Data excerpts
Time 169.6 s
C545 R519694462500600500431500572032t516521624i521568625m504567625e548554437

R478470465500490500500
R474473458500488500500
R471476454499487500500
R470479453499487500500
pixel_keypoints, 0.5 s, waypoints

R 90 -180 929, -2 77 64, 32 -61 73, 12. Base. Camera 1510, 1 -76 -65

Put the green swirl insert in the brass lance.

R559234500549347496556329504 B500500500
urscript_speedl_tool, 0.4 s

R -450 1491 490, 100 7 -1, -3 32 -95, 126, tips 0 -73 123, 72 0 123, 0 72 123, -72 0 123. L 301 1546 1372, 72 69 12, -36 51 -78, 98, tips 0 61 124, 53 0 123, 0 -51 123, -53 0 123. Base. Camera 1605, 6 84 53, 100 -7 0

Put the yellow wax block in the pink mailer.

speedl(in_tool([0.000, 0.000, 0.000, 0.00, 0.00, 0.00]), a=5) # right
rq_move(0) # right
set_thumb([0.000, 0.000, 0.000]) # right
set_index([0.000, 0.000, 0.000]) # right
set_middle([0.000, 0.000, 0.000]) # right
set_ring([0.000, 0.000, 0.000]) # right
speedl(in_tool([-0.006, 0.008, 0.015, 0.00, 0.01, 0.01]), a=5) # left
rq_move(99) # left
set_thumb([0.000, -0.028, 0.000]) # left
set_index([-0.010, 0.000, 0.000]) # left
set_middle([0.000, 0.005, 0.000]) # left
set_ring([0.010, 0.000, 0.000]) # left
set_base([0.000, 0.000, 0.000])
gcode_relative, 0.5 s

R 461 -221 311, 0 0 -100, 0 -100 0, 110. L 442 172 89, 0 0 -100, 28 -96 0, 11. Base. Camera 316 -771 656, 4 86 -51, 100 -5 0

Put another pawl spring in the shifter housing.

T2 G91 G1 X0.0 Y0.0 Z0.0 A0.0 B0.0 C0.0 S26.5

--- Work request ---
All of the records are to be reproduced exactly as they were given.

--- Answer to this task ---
Time 169.6 s
C545 R519694462500600500431500572032t516521624i521568625m504567625e548554437

R478470465500490500500
R474473458500488500500
R471476454499487500500
R470479453499487500500
pixel_keypoints, 0.5 s, waypoints

R 90 -180 929, -2 77 64, 32 -61 73, 12. Base. Camera 1510, 1 -76 -65

Put the green swirl insert in the brass lance.

R559234500549347496556329504 B500500500
urscript_speedl_tool, 0.4 s

R -450 1491 490, 100 7 -1, -3 32 -95, 126, tips 0 -73 123, 72 0 123, 0 72 123, -72 0 123. L 301 1546 1372, 72 69 12, -36 51 -78, 98, tips 0 61 124, 53 0 123, 0 -51 123, -53 0 123. Base. Camera 1605, 6 84 53, 100 -7 0

Put the yellow wax block in the pink mailer.

speedl(in_tool([0.000, 0.000, 0.000, 0.00, 0.00, 0.00]), a=5) # right
rq_move(0) # right
set_thumb([0.000, 0.000, 0.000]) # right
set_index([0.000, 0.000, 0.000]) # right
set_middle([0.000, 0.000, 0.000]) # right
set_ring([0.000, 0.000, 0.000]) # right
speedl(in_tool([-0.006, 0.008, 0.015, 0.00, 0.01, 0.01]), a=5) # left
rq_move(99) # left
set_thumb([0.000, -0.028, 0.000]) # left
set_index([-0.010, 0.000, 0.000]) # left
set_middle([0.000, 0.005, 0.000]) # left
set_ring([0.010, 0.000, 0.000]) # left
set_base([0.000, 0.000, 0.000])
gcode_relative, 0.5 s

R 461 -221 311, 0 0 -100, 0 -100 0, 110. L 442 172 89, 0 0 -100, 28 -96 0, 11. Base. Camera 316 -771 656, 4 86 -51, 100 -5 0

Put another pawl spring in the shifter housing.

T2 G91 G1 X0.0 Y0.0 Z0.0 A0.0 B0.0 C0.0 S26.5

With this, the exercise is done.